Beta Distribution to F Distribution If $X$ is $Beta\left(\dfrac{ \alpha_1}{ 2 }, \dfrac{\alpha_2}{2}\right)$ then $\dfrac{\alpha_2 X}{\alpha_1(1-X)}$ is $F(\alpha_1, \alpha_2)$? 
Any help is appreciated I don't know where to start. I'm assuming I need the pdf's of each distribution?
 A: Yes, I use the pdf.
$f(x)=\frac{\Gamma(\frac{m}{2}+\frac{n}{2})}{\Gamma(\frac{m}{2})\Gamma(\frac{n}{2})}x^{\frac{m}{2}-1}(1-x)^{\frac{n}{2}-1}$
and the pdf of function $g(x)$ is $l(y)=f(h(y))|h'(y)|$, where $h$ is the inverse of $g$. 
We get $h(y)=\frac{my}{my+n}$ and $|h'(y)|=\frac{mn}{(my+n)^2}$, then after patient insertion and simplification we get the result of 
$m^{m/2}n^{n/2}\frac{\Gamma(\frac{m}{2}+\frac{n}{2})}{\Gamma(\frac{m}{2})\Gamma(\frac{n}{2})}y^{m/2-1}(my+n)^{-(m+n)/2}$ , which is indeed $F(m,n)$.

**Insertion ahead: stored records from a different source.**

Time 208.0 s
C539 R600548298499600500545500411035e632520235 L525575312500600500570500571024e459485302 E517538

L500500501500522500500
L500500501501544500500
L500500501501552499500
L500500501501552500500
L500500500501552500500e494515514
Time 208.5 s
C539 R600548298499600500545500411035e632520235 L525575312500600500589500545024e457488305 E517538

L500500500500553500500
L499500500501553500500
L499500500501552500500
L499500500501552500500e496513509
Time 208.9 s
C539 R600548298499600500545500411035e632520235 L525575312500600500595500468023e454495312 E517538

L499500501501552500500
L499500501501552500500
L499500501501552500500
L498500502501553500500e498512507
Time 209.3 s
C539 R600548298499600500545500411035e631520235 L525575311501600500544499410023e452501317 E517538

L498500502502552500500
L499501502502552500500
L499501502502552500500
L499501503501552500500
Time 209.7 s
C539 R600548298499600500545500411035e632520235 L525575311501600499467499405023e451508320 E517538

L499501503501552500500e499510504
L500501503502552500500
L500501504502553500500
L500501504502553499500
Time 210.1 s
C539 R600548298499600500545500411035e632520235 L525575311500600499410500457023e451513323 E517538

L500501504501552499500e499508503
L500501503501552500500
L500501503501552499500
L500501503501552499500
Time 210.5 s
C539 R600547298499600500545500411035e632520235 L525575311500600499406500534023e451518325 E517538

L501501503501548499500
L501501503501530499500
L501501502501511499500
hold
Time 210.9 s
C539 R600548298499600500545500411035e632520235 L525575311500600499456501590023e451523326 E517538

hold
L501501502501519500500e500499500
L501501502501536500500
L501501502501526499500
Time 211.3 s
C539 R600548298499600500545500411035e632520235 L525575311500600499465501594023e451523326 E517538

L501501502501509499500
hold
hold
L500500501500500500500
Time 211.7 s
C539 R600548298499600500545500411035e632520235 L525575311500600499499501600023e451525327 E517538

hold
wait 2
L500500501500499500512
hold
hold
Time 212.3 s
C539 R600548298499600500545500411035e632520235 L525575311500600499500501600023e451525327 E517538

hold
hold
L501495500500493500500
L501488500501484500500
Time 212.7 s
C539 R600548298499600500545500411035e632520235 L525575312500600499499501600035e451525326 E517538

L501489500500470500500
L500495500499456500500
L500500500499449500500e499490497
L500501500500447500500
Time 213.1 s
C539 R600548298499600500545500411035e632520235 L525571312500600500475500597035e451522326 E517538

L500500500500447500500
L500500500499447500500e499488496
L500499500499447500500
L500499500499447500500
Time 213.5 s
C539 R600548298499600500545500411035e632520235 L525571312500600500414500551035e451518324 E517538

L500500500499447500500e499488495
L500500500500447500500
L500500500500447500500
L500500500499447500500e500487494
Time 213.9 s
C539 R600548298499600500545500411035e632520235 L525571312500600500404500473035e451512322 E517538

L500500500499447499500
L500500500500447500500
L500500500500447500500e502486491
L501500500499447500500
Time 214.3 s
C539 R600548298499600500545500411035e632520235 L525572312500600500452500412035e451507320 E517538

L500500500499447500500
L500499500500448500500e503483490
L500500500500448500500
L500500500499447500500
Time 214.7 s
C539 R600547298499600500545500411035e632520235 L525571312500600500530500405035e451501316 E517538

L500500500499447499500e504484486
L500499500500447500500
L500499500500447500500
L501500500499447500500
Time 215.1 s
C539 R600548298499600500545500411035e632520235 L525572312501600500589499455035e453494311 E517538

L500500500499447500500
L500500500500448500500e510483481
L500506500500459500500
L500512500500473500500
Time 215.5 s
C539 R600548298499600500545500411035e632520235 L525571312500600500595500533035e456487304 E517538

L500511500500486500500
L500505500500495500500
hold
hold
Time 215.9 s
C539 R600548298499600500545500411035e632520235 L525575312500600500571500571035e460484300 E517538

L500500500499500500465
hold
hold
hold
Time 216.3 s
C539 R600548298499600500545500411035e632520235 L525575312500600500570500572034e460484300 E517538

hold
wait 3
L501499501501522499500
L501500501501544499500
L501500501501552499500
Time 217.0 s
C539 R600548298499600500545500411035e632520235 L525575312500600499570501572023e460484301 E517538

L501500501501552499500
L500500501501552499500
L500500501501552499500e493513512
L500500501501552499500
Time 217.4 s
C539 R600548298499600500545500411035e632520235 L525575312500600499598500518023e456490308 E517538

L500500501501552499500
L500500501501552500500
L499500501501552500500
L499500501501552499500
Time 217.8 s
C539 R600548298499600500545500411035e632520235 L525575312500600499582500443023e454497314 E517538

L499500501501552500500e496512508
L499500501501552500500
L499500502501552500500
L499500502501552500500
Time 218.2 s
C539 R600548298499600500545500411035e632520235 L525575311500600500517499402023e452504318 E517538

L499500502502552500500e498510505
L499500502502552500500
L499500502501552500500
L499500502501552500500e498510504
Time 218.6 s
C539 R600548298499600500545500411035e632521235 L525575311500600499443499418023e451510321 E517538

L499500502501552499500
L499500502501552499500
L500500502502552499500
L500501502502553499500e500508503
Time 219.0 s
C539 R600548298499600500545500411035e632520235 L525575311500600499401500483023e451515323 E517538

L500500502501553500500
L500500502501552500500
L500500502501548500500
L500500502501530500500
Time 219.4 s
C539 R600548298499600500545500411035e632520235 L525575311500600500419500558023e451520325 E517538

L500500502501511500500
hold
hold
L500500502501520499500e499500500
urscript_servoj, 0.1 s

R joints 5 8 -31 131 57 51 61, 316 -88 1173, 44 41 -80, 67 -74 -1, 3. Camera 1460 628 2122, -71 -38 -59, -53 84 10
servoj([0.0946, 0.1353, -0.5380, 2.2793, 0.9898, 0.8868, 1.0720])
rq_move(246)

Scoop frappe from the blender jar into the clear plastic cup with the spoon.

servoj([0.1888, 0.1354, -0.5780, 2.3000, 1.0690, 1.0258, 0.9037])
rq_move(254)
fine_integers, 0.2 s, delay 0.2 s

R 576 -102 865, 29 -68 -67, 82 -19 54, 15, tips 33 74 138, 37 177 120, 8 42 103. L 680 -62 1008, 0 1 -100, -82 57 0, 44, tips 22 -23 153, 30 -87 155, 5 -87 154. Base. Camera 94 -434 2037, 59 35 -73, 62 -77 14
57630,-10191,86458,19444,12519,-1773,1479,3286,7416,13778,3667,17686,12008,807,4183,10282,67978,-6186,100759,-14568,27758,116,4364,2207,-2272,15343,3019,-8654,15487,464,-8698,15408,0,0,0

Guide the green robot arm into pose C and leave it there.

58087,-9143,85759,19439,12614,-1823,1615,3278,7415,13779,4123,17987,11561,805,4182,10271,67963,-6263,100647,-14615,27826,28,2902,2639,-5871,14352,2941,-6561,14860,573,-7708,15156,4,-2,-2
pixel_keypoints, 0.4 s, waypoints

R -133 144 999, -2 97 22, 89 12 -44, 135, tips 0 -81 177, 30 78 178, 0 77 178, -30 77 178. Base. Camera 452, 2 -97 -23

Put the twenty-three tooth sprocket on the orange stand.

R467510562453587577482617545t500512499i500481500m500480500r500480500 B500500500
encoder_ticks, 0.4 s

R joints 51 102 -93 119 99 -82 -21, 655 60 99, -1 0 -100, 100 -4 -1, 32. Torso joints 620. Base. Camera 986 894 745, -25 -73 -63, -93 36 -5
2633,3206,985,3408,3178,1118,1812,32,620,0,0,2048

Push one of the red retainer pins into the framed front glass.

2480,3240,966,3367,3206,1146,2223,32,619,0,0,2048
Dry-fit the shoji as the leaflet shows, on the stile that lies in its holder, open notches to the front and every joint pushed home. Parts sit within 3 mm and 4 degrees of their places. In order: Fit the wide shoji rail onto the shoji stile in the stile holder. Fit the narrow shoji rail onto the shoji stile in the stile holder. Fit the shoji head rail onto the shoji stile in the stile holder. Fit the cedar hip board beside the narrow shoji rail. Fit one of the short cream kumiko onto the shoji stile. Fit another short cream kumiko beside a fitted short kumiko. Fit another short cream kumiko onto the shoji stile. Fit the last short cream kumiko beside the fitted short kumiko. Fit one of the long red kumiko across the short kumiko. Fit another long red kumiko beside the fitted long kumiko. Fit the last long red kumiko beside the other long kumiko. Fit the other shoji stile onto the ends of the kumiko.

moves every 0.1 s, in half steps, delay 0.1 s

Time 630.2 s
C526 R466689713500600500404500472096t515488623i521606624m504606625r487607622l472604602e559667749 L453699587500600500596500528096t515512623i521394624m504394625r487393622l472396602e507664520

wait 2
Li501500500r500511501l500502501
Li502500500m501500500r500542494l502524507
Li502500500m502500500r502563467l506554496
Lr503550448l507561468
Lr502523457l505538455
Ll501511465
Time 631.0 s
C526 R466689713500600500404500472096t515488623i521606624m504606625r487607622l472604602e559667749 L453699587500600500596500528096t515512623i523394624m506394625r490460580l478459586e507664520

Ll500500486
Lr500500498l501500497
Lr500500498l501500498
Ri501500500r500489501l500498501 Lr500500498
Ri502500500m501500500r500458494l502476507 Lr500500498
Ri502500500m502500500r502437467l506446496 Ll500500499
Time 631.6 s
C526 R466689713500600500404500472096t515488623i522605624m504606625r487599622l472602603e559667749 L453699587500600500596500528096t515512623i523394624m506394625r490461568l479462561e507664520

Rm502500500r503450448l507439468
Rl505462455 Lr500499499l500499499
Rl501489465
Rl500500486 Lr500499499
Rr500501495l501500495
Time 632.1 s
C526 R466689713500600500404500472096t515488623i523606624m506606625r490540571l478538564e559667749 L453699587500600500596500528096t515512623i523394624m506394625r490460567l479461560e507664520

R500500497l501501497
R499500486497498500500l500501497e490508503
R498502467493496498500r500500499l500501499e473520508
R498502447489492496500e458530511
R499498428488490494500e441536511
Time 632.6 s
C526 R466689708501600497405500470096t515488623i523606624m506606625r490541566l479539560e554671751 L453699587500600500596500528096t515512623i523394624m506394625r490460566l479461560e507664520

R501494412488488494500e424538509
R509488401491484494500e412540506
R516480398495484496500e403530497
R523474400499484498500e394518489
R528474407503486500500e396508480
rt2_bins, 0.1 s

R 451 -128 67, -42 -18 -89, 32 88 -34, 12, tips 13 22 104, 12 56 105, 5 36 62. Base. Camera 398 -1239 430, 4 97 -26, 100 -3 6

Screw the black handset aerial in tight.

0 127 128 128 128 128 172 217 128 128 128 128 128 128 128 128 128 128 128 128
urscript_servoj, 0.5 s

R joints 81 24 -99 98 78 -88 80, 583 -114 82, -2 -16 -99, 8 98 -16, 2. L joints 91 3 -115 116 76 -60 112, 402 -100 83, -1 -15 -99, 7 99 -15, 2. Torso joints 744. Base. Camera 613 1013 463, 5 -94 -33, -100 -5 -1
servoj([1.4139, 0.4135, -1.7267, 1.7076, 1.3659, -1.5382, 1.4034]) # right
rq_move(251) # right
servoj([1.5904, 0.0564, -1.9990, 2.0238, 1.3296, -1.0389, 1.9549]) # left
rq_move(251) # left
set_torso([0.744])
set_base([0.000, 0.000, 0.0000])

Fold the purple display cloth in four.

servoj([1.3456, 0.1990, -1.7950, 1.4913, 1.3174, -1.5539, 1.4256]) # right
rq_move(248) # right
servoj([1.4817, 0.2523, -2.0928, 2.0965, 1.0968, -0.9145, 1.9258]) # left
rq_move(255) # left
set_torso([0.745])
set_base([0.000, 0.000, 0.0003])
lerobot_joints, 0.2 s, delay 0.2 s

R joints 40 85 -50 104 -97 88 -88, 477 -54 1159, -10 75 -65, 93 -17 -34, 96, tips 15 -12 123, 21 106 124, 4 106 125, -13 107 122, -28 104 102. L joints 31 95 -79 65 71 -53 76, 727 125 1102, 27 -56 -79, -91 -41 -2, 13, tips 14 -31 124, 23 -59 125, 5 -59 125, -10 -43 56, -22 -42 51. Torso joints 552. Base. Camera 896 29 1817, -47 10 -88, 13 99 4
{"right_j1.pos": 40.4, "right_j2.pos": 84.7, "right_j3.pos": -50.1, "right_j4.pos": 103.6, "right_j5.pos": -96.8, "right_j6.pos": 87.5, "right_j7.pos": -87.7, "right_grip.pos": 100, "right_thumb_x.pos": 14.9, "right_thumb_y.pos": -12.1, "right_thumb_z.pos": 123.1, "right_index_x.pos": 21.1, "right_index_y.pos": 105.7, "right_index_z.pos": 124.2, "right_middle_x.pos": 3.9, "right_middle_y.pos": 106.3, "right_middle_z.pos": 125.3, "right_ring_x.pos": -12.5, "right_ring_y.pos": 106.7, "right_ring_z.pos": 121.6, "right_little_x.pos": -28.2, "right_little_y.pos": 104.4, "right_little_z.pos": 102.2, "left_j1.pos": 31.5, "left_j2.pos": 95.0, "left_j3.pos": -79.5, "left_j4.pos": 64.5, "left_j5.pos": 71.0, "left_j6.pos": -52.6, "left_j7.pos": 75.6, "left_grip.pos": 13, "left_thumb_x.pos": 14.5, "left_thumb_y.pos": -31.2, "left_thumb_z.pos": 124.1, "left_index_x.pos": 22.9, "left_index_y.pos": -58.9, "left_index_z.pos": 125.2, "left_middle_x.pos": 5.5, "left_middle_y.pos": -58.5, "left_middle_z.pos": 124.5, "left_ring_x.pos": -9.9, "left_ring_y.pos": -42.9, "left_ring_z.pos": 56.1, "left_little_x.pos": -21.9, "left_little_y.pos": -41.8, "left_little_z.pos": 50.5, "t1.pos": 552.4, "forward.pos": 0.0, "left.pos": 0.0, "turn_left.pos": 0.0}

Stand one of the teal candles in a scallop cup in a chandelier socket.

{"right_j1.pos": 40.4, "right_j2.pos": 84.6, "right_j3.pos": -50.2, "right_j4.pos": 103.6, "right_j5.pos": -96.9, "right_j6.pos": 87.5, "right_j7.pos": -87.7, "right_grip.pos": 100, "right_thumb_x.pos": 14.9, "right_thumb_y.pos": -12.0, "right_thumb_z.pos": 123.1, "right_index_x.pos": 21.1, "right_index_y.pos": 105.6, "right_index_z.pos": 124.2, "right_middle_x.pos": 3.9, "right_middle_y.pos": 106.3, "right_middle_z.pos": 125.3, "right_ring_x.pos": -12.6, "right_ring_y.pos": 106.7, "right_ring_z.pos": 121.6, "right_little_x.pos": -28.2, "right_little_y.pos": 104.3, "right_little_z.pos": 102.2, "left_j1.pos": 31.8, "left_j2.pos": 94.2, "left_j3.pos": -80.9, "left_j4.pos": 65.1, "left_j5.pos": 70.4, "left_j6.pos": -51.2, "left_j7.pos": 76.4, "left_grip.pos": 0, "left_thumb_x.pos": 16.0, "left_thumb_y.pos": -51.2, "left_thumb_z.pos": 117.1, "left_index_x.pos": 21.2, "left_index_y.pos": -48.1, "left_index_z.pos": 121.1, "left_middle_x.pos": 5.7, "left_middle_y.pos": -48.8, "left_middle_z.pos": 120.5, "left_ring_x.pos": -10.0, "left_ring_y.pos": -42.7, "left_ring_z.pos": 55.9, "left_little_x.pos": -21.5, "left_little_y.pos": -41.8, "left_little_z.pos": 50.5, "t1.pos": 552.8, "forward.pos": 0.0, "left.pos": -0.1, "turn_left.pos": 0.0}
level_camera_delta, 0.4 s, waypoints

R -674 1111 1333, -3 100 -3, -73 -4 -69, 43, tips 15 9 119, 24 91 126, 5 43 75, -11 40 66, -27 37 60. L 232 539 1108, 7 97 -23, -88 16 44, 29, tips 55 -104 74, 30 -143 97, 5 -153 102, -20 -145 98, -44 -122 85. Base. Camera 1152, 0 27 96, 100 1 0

A: I'm not 100% sure this way is valid, but I'm gonna give it a try using the CDF's:
$Y =\dfrac{\alpha_2 X}{\alpha_1(1-X)}$
CDF of $Y = F_{Y}(y) = \mathbb {P}(Y < y) = \mathbb {P}(\dfrac{\alpha_2 X}{\alpha_1(1-X)} < y) = \mathbb {P}(X <\dfrac{\alpha_1 y}{\alpha_1 y + \alpha_2}) $
The last stage has some limitation, mainly that $ X \neq 1 $, which depends on how you define the support of the Beta distribution. Assuming it does not include 1, we're ok. Note that $\alpha_1 y + \alpha_2 > 0$, so we can divide by it without changing signs. Continuing:
$ = F_{X}(\dfrac{\alpha_1 y}{\alpha_1 y + \alpha_2}) = $ (according to the CDF definition of a Beta distribution)
$ = I_{\dfrac{\alpha_1 y}{\alpha_1 y + \alpha_2}}(\dfrac{\alpha_1}{2}, \dfrac{\alpha_2}{2})  $
But this is exactly the definition of the CDF for the F distribution.